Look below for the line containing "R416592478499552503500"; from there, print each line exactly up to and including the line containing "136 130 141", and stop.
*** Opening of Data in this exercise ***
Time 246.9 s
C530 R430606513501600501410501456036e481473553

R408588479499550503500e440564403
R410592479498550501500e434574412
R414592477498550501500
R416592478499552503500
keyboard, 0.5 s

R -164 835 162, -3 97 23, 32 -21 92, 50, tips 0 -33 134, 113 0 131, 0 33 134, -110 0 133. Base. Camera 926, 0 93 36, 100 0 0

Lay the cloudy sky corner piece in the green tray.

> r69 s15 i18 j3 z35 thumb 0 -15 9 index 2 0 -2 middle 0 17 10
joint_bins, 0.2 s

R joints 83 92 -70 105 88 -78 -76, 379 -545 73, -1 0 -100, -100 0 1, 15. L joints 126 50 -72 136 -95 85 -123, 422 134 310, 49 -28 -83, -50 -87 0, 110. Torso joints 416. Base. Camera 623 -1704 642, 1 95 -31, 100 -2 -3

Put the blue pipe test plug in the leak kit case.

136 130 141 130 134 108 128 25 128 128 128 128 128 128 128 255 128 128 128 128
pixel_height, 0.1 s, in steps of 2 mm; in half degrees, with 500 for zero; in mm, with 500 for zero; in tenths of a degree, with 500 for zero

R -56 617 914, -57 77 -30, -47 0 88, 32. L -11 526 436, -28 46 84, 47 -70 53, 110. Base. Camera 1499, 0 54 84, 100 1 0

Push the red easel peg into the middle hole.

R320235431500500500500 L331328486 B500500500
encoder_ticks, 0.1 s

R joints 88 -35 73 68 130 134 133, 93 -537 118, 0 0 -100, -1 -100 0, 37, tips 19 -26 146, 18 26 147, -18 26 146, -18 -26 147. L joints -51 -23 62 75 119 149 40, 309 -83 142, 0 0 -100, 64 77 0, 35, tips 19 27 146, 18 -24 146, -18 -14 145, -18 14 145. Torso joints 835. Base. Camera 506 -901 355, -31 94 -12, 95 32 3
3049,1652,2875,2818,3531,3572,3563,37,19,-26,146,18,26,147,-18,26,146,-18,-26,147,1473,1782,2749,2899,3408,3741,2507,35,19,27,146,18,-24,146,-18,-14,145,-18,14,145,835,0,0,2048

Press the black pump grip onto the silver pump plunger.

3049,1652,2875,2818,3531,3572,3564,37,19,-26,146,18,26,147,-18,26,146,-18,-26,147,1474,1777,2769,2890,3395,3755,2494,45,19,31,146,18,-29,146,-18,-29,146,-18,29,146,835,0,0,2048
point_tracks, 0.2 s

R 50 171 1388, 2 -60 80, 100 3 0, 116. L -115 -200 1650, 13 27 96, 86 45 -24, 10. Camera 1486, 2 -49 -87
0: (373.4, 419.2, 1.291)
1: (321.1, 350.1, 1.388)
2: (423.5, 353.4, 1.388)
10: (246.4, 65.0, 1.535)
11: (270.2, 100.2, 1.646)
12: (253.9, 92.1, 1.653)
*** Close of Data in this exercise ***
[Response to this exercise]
R416592478499552503500
keyboard, 0.5 s

R -164 835 162, -3 97 23, 32 -21 92, 50, tips 0 -33 134, 113 0 131, 0 33 134, -110 0 133. Base. Camera 926, 0 93 36, 100 0 0

Lay the cloudy sky corner piece in the green tray.

> r69 s15 i18 j3 z35 thumb 0 -15 9 index 2 0 -2 middle 0 17 10
joint_bins, 0.2 s

R joints 83 92 -70 105 88 -78 -76, 379 -545 73, -1 0 -100, -100 0 1, 15. L joints 126 50 -72 136 -95 85 -123, 422 134 310, 49 -28 -83, -50 -87 0, 110. Torso joints 416. Base. Camera 623 -1704 642, 1 95 -31, 100 -2 -3

Put the blue pipe test plug in the leak kit case.

136 130 141 130 134 108 128 25 128 128 128 128 128 128 128 255 128 128 128 128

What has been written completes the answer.